Schrijver Ben Coates kent ons heel goed, ook onze mooie kanten. Maar in de Guardian vraagt hij zich af waarom we zo onbeschoft zijn.
"Voor een Engelsman is Nederland een prachtige plek om te wonen. De steden zijn mooi, de stranden glorieus; de openbare diensten uitstekend en het bier smakelijk. Er is maar één probleem: mensen zijn ongelooflijk onbeschoft.
Stel een ongerijpt idee voor tijdens een zakelijke bijeenkomst en je zult op brute wijze worden afgekapt. Vraag een vriend of hij denkt dat je bent afgevallen en je zult zijn antwoord niet leuk vinden. Bij een teamproject op het werk zult het gevoel hebben dat je meedoet aan een vechtpartij in de kroeg.
Ik herinner me dat ik een Nederlandse vriend eens enthousiast vertelde over een nieuw boek waaraan ik werkte, en hem vertelde wat mijn bedoeling was, hopend op morele steun. "Het klinkt heel saai," zei hij voordat hij wegliep. "Ik denk niet dat iemand het zal lezen".

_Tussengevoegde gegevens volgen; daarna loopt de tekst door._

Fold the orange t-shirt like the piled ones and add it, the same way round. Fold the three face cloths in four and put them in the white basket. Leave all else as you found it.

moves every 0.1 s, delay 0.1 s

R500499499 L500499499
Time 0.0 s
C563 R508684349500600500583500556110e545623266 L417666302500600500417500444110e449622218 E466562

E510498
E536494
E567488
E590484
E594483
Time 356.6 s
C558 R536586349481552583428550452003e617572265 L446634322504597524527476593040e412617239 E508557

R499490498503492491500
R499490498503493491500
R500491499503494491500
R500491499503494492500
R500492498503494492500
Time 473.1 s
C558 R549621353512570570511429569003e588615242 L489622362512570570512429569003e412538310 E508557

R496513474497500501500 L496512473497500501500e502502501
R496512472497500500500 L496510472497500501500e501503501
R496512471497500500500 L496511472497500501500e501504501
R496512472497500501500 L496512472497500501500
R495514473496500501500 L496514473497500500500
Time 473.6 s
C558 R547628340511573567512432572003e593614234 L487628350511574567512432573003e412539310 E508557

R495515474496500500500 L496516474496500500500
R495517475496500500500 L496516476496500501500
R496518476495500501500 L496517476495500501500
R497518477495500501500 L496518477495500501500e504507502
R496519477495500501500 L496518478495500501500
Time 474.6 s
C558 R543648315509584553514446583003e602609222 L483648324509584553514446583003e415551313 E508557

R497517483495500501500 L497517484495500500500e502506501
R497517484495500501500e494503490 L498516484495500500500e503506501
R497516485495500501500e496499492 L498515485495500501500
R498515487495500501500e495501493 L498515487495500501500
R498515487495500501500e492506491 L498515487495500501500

Voor een buitenstaander is deze directheid vooral schokkend omdat het botst met wat we denken over de Nederlanders. In de populaire verbeelding zijn het opgeruimde, open en gastvrije mensen, beroemd om hun diplomatie en het maken van deals. Als je veel tijd in Nederland doorbrengt ontdek je dat onverbloemd de waarheid spreken hier alomtegenwoordig is; ook een deel van de nationale cultuur netals fietsen of onuitspreekbare plaatsnamen.
In Nederlandse ogen is botte antwoorden geven geen teken van zwakte, maar een eerbetoon. “Ik zeg wat ik denk en ik doe wat ik zeg!”, verklaarde de rechtse politicus Pim Fortuyn. Nederland vond het fantastisch.
De gewoonte van directheid is geworteld in de Nederlandse geschiedenis en geografie. "Holland heeft geen bergen", schreef de romanschrijver Cees Nooteboom ooit. “Alles is openbaar. Geen bergen, geen grotten. Niets te verbergen. Geen duistere plekken in de ziel. 'Het land is gebaseerd op calvinistische waarden van eerlijkheid en transparantie en bloeide tijdens de Gouden Eeuw deels door te dienen als een toevluchtsoord voor rebellen en innovators die elders niet welkom waren.
De constante noodzaak om zich te verdedigen tegen overstromingen had ook een grote impact: omdat het akkerland van de ene persoon in gevaar was als een ander zijn dijken niet sterkhield, was het essentieel dat beslissingen collectief werden genomen.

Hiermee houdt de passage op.